Après avoir repris ses études, commencé à travailler, il est désormais spécialisé dans la prévention des cyberattaques. Parmi ses clients, de grandes entreprises et des services de police ou de renseignements. Le trentenaire, auteur du livre «Hacke-moi si tu peux – Mémoires d'un cyberpirate repenti», paru en 2023 et qui fera l’objet d’un film et d’une série prochainement, s’est toutefois retrouvé, ces derniers mois, de nouveau dans le viseur de la justice en 2021.

Sur la scène du Digital Learning Hub de Belval, aux côtés de Florent Curtet (à droite) se trouvait Pierre Penalba, ancien commandant de police français, à l’origine de l’arrestation de l’ancien hacker en 2006. (Photo: Ioanna Schimizzi/Maison Moderne)

Sur la scène du Digital Learning Hub de Belval, aux côtés de Florent Curtet (à droite) se trouvait Pierre Penalba, ancien commandant de police français, à l’origine de l’arrestation de l’ancien hacker en 2006. (Photo: Ioanna Schimizzi/Maison Moderne)

«Le Français s’était positionné comme négociateur dans l’affaire dite Everest, qui avait conduit en 2021 à une fuite de données liées à l’instruction de l’attentat de Charlie Hebdo», relate Le Monde. Il a été reconnu coupable d’association de malfaiteurs et de complicité de tentative d’extorsion en décembre dernier, et condamné notamment à deux ans de prison avec sursis. Alors, informateur pour la DGSI ou complice de cybercriminels? «Je pense que c’était un procès d'exemple et je dirais même que c’est de l’acharnement. Je travaillais avec la DGSI, quand ils m'ont arrêté chez moi, j’étais en contact permanent avec Pierre (Penalba, ndlr) et j'avais un dossier où se trouvaient toutes les preuves de mon infiltration. Pierre a même témoigné en ma faveur à mon procès», répond Florent Curtet.

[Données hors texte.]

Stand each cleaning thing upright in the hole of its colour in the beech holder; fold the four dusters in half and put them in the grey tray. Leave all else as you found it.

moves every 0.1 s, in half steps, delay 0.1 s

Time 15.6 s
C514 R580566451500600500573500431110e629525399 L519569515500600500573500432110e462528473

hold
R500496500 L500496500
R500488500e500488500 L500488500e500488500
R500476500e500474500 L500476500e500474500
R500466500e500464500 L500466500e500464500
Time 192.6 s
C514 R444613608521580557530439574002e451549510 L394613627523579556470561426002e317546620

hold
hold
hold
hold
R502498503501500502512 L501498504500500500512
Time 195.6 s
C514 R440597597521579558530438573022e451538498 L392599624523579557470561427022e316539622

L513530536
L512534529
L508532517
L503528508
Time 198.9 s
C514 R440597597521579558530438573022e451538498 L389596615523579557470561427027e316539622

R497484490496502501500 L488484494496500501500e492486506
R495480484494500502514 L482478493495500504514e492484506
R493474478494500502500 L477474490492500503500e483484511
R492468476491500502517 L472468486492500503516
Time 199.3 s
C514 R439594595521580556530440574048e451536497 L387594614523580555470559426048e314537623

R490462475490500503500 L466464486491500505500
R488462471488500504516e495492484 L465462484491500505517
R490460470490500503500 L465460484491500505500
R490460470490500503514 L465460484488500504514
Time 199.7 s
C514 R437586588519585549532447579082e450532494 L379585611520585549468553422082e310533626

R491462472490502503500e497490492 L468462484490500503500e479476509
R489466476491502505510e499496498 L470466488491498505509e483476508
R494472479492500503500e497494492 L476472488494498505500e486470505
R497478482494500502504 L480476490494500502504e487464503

Le trentenaire n’a toutefois pas interjeté appel. «Mes parents étaient présents au procès et je ne voulais pas leur faire subir encore une fois cela. J'aurais toujours ça en regret, j'en rêve encore, mais heureusement cela ne m’a pas porté préjudice dans mon activité professionnelle. J'avais très peur d'avoir une vague de blacklist vis-à-vis de mes clients, mais ce ne fut pas le cas.»